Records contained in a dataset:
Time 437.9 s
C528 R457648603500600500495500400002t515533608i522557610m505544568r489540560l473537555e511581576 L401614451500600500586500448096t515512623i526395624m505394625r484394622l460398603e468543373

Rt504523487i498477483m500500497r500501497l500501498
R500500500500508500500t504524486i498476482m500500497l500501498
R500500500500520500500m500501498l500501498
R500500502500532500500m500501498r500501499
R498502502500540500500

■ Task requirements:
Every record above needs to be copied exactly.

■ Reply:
Time 437.9 s
C528 R457648603500600500495500400002t515533608i522557610m505544568r489540560l473537555e511581576 L401614451500600500586500448096t515512623i526395624m505394625r484394622l460398603e468543373

Rt504523487i498477483m500500497r500501497l500501498
R500500500500508500500t504524486i498476482m500500497l500501498
R500500500500520500500m500501498l500501498
R500500502500532500500m500501498r500501499
R498502502500540500500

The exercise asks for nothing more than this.